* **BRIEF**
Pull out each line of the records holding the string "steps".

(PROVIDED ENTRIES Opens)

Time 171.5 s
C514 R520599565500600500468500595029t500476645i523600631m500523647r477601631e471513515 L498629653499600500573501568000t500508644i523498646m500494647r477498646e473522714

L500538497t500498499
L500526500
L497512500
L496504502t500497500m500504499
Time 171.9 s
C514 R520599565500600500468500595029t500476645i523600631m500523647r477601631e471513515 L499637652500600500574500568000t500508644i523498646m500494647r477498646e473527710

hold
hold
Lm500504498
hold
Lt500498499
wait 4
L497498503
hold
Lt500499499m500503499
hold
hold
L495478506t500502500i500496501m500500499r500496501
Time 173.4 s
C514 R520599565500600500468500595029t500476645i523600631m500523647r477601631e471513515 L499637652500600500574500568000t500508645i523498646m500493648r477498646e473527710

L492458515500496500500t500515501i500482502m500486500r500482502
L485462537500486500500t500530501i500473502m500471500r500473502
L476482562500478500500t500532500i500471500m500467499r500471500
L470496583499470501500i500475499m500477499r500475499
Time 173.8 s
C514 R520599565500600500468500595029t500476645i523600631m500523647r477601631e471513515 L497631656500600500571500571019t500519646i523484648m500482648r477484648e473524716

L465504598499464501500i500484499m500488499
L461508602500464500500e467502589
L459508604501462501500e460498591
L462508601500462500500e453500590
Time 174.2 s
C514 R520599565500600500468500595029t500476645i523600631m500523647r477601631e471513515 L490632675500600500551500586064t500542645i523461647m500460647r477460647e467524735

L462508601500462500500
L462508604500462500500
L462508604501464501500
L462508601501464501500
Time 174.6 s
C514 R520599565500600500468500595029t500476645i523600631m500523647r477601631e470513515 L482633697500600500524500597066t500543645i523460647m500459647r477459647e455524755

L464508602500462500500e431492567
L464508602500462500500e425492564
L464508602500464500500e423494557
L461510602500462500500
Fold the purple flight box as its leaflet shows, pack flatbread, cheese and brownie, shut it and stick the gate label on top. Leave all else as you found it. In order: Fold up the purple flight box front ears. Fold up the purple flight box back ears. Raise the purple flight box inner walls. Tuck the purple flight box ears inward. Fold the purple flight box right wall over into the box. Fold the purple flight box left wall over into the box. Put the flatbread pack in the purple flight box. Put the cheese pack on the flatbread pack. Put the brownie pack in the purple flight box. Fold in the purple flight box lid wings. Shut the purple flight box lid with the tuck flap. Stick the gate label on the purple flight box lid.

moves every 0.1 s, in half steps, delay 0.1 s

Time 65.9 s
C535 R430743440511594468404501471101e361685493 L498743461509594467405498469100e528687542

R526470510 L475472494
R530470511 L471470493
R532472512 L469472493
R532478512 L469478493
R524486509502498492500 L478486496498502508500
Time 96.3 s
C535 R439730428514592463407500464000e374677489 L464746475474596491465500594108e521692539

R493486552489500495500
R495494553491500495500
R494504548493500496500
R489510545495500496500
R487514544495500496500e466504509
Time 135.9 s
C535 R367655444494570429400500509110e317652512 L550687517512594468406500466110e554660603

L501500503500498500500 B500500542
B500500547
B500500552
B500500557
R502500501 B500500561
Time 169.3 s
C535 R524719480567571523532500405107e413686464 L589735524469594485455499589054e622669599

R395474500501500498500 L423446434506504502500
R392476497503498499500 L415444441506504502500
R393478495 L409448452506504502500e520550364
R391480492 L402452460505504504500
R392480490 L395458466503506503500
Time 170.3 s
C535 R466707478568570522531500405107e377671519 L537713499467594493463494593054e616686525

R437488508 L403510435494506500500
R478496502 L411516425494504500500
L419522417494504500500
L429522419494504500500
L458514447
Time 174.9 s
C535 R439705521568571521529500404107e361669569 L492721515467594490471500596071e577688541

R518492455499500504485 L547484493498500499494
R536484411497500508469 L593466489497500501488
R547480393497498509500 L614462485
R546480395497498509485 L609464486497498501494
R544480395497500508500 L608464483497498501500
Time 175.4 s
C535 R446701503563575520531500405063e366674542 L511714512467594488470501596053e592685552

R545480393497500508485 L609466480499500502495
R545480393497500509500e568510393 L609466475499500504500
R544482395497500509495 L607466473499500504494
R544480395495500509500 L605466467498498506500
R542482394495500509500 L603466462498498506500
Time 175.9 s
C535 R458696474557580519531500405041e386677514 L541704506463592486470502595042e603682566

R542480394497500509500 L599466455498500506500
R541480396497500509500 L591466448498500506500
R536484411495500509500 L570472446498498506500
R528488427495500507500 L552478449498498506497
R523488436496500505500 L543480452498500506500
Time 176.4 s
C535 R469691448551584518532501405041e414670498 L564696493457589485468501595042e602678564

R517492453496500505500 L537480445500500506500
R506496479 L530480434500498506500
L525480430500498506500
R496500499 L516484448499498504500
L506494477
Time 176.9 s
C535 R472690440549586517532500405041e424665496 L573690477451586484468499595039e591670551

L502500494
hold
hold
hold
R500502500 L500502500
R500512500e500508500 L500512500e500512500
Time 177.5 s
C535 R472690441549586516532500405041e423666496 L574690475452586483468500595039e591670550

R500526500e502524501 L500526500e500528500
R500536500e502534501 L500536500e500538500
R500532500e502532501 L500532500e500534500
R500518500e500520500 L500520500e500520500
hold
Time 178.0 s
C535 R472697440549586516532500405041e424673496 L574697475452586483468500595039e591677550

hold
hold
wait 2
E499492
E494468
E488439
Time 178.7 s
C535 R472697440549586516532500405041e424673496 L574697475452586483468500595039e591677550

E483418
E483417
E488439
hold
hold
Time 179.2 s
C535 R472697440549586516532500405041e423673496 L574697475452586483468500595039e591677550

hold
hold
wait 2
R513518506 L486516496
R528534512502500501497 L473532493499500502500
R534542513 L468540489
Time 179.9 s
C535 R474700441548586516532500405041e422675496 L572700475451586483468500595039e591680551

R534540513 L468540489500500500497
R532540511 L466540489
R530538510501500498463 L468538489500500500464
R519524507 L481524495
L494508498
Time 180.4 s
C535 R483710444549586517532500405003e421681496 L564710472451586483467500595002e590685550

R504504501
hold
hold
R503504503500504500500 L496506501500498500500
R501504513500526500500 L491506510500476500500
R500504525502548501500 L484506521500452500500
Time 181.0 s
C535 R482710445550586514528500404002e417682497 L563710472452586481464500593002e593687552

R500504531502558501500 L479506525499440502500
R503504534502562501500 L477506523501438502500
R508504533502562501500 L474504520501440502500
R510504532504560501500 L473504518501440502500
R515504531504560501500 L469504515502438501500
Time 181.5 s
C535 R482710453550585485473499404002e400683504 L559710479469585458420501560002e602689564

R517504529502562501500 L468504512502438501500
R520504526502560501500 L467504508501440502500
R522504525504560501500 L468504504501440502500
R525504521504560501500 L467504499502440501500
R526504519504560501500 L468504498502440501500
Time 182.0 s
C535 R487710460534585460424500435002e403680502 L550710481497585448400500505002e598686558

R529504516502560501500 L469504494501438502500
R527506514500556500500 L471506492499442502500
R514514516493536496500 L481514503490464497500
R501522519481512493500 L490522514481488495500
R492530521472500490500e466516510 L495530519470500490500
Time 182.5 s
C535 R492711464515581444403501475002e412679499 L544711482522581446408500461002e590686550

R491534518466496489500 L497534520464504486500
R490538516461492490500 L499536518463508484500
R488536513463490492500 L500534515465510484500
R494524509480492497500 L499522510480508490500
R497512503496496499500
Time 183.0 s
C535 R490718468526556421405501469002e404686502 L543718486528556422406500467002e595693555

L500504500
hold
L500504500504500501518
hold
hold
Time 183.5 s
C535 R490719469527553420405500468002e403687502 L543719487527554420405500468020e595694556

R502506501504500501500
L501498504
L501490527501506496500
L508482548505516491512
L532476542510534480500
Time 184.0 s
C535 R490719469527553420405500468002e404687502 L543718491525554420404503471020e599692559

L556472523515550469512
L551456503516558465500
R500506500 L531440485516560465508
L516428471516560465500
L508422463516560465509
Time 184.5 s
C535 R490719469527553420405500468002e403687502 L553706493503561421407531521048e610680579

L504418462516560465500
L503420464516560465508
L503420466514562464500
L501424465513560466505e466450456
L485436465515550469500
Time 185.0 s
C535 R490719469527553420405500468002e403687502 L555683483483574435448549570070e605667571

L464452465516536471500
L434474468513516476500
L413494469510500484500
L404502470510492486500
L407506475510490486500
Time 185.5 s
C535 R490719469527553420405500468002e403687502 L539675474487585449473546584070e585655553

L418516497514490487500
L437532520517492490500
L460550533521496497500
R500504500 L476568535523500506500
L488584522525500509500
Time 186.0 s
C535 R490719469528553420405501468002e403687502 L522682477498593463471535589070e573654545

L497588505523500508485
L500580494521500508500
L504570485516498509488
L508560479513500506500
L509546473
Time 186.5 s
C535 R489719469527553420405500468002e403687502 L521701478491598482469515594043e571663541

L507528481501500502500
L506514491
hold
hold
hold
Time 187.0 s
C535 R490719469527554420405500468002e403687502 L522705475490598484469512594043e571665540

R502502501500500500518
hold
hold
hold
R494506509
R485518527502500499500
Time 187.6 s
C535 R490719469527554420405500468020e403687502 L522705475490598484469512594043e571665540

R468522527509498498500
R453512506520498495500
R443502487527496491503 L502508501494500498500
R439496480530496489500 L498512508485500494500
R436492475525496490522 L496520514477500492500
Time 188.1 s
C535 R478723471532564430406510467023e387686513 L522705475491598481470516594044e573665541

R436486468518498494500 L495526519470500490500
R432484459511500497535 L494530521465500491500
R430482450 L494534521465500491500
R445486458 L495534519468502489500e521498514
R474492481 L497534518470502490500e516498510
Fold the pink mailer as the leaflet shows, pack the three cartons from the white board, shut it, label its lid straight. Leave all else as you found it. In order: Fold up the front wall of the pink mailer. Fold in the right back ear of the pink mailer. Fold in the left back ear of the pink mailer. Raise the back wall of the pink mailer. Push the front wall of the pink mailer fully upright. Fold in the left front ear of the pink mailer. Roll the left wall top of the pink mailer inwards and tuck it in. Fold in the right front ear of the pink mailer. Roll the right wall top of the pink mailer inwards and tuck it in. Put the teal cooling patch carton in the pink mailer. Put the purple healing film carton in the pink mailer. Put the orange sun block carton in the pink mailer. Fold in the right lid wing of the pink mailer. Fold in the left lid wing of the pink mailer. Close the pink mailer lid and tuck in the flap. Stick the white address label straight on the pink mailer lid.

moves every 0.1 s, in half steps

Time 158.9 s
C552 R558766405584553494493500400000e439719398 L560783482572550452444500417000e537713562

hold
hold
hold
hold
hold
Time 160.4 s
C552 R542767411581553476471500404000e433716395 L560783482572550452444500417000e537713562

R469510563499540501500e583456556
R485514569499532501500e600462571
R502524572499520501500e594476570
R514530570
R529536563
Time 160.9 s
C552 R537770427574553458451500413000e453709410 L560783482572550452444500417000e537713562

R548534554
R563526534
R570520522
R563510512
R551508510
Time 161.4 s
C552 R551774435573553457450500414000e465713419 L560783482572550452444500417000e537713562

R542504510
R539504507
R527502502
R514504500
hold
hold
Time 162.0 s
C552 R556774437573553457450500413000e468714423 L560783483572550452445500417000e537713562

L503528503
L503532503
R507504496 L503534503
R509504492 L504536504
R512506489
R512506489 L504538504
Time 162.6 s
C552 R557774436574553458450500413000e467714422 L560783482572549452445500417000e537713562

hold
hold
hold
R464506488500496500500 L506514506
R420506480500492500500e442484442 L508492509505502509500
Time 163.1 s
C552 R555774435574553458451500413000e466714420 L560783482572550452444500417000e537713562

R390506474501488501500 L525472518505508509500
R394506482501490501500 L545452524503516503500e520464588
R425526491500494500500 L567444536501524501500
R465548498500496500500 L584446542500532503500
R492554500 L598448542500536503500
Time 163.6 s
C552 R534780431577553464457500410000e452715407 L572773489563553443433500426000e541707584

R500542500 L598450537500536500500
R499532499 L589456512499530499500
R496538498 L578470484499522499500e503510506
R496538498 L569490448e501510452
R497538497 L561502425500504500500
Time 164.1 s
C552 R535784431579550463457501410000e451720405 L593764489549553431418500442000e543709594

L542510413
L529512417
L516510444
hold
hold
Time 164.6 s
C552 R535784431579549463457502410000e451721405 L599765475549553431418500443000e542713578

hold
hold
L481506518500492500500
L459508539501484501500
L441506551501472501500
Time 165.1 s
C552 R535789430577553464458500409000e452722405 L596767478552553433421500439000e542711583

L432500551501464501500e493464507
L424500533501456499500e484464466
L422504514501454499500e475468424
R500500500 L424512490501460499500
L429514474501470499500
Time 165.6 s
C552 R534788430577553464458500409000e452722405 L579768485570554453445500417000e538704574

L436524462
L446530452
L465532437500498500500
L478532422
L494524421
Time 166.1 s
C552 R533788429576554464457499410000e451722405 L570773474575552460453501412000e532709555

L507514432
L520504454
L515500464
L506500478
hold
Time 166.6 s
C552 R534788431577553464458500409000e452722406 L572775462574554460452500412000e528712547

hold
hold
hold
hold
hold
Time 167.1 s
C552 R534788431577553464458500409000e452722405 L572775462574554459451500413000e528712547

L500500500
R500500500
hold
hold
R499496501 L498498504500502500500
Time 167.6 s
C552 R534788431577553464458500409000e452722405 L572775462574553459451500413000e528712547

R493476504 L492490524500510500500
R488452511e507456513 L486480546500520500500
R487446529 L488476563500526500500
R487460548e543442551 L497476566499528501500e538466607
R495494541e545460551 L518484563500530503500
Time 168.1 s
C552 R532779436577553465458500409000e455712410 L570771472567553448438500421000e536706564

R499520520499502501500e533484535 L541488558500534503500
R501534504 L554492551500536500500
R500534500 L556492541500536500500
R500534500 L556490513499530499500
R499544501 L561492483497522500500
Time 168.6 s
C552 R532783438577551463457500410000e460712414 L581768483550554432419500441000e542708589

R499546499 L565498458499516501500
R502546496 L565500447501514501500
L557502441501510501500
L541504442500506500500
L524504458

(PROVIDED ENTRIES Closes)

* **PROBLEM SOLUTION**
moves every 0.1 s, in half steps, delay 0.1 s
moves every 0.1 s, in half steps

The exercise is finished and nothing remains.